I had a column in my high school newspaper called "Oh Really." For those of you that don't yet know me, the title was a shameless pun on my name. For those of you that do know me, I'm sure you're adding this particular new tidbit of information to your bank of embarrassing Orly facts. 

The column wasn't particularly good. What started as a pseudo–satire evolved into a first–person, stream–of–consciousness rant. Every month I sat down with one prompt: write anything. Having no guidelines was daunting. I was limited by nothing, so I wrote about everything. I wrote about yoga. I wrote about movies and college and love. Today, you can find maybe one or two online. But please, don't try to find them. 

Although I regret most (read: all) of what I wrote, that column and that space gave me the opportunity to exercise power. I had the space to say what I needed to say and use words to do so, and to me, that's the most incredible position of power there is. Putting words out into the world and hoping that they'll have some kind of impact, any at all—there was nothing more exhilarating. Street gives me that same rush. It gives me a place to say important things surrounded by people that matter (yes, this means my new and shiny and supremely talented staff). 
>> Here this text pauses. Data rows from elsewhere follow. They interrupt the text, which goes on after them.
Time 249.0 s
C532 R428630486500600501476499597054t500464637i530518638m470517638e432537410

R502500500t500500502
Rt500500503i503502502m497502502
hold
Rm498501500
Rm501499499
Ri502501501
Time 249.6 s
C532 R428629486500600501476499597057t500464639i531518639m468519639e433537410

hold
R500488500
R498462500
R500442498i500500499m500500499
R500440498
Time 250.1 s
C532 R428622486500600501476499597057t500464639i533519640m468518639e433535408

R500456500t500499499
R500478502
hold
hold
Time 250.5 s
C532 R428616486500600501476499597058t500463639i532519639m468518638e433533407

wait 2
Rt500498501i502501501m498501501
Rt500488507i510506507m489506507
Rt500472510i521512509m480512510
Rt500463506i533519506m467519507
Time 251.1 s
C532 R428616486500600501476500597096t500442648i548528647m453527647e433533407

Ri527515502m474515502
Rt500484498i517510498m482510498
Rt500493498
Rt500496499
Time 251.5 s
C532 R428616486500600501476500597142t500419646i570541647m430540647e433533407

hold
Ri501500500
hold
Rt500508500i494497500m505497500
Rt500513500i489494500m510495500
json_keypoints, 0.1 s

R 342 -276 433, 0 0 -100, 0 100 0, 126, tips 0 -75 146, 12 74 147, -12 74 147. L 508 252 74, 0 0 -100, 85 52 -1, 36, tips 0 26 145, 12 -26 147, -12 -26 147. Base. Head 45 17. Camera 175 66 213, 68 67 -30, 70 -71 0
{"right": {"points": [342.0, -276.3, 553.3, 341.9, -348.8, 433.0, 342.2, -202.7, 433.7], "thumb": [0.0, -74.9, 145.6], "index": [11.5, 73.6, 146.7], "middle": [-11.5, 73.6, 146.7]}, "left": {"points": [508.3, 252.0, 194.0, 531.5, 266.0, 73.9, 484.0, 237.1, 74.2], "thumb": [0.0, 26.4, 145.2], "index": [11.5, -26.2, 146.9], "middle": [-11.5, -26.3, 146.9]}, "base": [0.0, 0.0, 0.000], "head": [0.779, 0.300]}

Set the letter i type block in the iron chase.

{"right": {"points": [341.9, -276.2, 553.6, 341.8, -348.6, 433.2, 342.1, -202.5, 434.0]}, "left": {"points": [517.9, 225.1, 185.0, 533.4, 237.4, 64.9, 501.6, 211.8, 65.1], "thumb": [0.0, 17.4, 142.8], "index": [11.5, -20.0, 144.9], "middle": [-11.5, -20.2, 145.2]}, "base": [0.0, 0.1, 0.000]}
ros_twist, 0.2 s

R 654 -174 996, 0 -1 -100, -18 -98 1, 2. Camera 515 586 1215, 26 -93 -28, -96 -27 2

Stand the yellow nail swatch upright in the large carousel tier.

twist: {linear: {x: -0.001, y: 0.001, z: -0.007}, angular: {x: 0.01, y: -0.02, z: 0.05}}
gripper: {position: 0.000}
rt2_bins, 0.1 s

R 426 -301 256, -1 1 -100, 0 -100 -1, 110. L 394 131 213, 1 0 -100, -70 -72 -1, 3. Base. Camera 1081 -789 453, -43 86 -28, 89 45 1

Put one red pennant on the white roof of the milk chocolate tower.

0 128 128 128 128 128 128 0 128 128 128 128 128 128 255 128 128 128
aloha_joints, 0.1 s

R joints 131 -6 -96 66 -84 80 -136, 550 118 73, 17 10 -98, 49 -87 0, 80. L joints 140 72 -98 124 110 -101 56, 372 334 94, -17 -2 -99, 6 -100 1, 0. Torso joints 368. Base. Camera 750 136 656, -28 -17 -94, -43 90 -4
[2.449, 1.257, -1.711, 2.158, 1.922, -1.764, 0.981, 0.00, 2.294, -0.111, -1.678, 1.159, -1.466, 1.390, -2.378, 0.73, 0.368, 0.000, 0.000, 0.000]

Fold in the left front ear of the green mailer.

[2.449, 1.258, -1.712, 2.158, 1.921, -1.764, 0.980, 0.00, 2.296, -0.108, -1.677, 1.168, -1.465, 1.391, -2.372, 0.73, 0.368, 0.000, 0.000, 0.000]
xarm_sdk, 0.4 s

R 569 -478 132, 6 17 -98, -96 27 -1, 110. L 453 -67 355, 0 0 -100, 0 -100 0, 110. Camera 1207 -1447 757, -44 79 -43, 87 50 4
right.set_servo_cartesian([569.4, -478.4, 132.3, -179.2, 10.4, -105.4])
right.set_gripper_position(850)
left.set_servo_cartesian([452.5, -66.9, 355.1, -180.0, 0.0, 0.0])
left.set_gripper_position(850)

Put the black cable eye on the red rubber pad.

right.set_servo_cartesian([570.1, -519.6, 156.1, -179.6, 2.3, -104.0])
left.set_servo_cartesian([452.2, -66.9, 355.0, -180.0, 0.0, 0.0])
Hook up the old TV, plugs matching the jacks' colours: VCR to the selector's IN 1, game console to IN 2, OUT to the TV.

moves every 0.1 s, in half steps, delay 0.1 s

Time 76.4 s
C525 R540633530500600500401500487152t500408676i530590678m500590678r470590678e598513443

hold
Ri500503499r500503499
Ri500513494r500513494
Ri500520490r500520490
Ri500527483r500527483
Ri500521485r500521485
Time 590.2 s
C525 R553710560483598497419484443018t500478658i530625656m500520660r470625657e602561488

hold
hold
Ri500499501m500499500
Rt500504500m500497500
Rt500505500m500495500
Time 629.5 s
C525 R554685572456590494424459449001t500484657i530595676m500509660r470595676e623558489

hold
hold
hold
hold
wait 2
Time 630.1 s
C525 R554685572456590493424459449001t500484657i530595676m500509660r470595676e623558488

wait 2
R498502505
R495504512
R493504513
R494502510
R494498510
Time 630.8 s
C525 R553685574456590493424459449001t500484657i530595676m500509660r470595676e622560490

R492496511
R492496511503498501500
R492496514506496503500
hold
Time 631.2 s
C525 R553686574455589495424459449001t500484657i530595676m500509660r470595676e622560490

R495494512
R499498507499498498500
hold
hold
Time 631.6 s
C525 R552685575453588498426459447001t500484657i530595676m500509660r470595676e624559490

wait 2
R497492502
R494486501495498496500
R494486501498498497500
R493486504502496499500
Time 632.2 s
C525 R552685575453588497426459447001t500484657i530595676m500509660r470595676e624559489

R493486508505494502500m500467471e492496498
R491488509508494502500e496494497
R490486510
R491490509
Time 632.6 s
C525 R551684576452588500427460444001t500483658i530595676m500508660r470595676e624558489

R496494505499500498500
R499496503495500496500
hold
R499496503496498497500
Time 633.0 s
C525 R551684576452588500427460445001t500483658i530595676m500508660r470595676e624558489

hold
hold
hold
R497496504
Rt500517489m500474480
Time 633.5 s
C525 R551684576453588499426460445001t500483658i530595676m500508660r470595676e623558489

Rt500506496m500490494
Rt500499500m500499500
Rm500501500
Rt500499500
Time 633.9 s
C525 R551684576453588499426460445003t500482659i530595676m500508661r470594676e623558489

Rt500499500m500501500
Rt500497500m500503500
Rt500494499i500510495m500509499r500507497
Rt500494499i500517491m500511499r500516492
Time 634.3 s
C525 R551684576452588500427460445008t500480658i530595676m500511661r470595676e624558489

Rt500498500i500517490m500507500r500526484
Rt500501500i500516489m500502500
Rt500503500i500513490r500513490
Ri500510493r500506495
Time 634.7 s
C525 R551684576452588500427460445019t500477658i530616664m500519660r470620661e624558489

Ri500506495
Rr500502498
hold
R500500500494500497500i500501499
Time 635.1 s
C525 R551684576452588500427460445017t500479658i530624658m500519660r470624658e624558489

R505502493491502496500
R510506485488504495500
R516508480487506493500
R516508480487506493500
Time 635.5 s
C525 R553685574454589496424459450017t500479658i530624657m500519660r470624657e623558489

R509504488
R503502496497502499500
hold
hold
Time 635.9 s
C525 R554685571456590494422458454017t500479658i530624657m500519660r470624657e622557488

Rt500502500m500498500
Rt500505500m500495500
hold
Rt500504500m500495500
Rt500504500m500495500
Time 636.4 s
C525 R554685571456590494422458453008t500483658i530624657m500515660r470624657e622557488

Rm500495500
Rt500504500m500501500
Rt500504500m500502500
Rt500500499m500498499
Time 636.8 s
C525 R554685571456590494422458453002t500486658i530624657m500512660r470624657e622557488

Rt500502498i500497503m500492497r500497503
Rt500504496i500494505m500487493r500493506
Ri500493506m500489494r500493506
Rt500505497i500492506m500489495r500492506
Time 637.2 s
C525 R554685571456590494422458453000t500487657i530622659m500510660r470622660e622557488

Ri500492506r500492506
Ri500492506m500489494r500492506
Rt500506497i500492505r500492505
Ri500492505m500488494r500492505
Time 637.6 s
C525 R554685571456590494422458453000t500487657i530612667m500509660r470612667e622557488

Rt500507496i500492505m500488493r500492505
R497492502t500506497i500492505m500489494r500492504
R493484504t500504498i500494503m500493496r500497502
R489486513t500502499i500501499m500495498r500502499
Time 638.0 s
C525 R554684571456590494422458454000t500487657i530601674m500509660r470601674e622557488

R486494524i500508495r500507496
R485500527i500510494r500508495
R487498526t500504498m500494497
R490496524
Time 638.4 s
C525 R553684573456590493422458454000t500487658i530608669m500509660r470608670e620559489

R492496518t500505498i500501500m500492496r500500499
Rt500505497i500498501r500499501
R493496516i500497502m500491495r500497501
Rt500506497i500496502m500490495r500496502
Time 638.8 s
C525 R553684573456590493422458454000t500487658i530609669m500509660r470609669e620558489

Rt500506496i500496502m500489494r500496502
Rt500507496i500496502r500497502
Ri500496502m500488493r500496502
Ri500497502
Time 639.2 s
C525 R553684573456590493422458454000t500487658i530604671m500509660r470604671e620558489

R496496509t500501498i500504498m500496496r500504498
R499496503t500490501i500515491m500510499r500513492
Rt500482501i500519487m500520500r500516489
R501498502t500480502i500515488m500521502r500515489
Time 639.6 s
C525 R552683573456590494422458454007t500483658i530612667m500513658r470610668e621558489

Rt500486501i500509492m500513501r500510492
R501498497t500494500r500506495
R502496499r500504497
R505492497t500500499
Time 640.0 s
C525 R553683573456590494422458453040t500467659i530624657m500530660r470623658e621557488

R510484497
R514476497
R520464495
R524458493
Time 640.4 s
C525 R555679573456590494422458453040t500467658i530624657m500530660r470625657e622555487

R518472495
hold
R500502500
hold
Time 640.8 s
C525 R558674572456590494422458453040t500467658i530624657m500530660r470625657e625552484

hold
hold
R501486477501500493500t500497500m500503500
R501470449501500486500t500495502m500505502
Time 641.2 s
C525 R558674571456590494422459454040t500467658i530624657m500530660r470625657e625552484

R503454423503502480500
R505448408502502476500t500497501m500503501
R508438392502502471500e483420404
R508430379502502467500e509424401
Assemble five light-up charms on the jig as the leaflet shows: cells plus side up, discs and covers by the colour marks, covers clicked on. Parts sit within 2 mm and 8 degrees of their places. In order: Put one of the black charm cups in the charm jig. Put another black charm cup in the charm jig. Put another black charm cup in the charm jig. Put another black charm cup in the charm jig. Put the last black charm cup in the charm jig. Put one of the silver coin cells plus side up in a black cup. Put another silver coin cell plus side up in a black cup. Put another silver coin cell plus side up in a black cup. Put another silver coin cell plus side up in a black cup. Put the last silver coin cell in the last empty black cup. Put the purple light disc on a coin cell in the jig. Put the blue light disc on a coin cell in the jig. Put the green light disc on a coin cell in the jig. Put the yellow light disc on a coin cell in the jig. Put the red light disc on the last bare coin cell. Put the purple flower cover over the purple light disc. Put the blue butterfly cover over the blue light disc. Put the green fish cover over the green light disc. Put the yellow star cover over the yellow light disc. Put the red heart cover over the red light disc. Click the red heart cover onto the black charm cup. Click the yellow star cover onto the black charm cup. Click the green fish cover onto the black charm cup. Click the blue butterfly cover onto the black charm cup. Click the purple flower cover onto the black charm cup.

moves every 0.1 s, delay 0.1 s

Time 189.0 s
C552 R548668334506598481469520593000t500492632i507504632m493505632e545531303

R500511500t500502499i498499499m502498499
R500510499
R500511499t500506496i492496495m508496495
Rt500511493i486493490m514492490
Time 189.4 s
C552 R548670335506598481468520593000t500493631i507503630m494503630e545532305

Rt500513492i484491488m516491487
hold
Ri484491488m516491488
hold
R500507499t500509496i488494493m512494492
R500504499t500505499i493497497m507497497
I'm scared of the power Editor–in–Chief gives me. I'm terrified. But I'm also humbled and invigorated by it. Throughout my term I hope to feature articles and photographs and videos that contain power and excite every reader. I hope to provoke something moving and dynamic. I want to honor the power of words and the power of narrative by publishing the best and the most thought–provoking material we can possibly produce. I want Street to empower—whether it be our readers, our writers, or even the campus. 

I'm thrilled to be taking on this position. I'm thrilled to have the opportunity to deliver new and impactful content to Penn.